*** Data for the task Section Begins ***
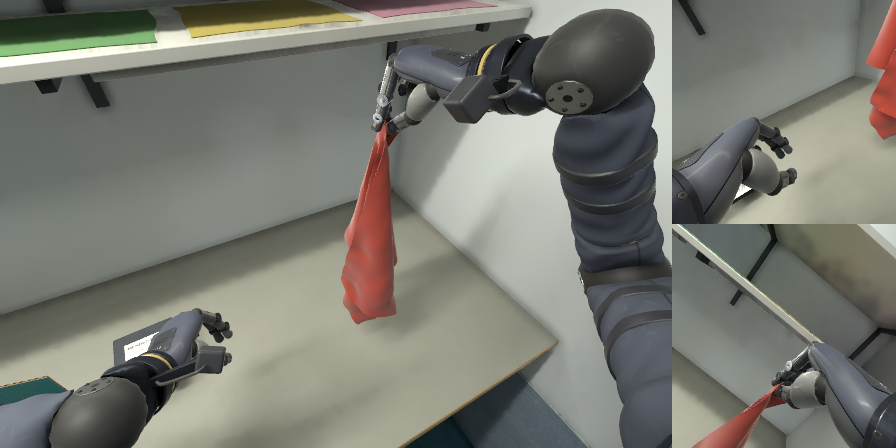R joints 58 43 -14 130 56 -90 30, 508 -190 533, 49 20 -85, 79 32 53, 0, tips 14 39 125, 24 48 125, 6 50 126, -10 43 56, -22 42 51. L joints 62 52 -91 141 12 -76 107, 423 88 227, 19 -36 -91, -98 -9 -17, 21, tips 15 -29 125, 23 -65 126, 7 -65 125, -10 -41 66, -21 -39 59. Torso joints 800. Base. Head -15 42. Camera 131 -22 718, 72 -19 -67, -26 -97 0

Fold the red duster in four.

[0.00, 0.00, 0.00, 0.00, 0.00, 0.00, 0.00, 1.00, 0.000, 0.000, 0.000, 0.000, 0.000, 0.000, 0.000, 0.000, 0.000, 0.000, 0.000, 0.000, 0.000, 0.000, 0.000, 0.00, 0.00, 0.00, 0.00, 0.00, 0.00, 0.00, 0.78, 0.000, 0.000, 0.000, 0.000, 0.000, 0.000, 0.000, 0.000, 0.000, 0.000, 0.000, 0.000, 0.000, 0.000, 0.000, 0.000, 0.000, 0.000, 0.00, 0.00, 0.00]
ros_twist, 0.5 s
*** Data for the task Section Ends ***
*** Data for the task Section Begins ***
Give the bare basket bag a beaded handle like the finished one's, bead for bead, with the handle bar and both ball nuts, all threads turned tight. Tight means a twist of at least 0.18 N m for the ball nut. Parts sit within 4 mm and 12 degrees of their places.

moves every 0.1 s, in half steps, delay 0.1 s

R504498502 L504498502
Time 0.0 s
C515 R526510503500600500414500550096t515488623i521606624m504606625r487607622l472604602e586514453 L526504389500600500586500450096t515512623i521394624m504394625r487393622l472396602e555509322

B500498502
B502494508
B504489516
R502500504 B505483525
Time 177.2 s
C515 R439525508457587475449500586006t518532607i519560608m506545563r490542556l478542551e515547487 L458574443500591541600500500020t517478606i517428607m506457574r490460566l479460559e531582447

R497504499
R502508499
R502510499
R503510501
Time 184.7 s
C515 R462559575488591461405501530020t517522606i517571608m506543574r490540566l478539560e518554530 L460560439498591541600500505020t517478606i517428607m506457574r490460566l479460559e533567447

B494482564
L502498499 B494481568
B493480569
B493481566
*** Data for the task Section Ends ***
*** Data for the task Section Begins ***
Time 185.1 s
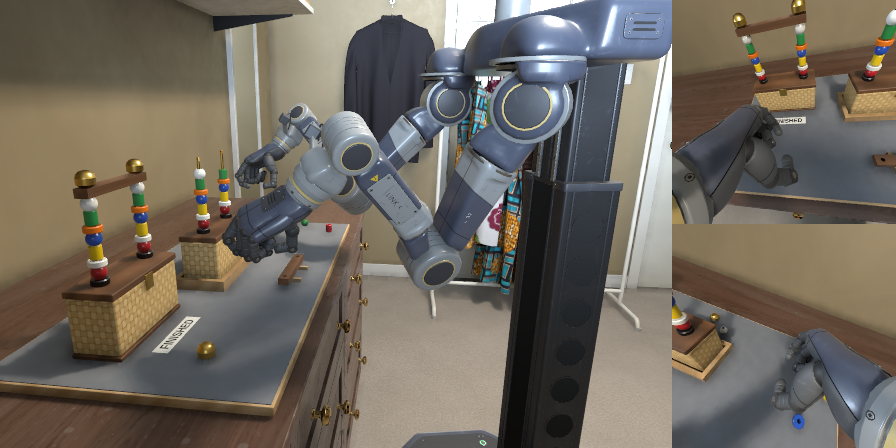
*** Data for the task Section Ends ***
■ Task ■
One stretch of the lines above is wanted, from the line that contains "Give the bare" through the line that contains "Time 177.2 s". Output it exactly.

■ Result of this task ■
Give the bare basket bag a beaded handle like the finished one's, bead for bead, with the handle bar and both ball nuts, all threads turned tight. Tight means a twist of at least 0.18 N m for the ball nut. Parts sit within 4 mm and 12 degrees of their places.

moves every 0.1 s, in half steps, delay 0.1 s

R504498502 L504498502
Time 0.0 s
C515 R526510503500600500414500550096t515488623i521606624m504606625r487607622l472604602e586514453 L526504389500600500586500450096t515512623i521394624m504394625r487393622l472396602e555509322

B500498502
B502494508
B504489516
R502500504 B505483525
Time 177.2 s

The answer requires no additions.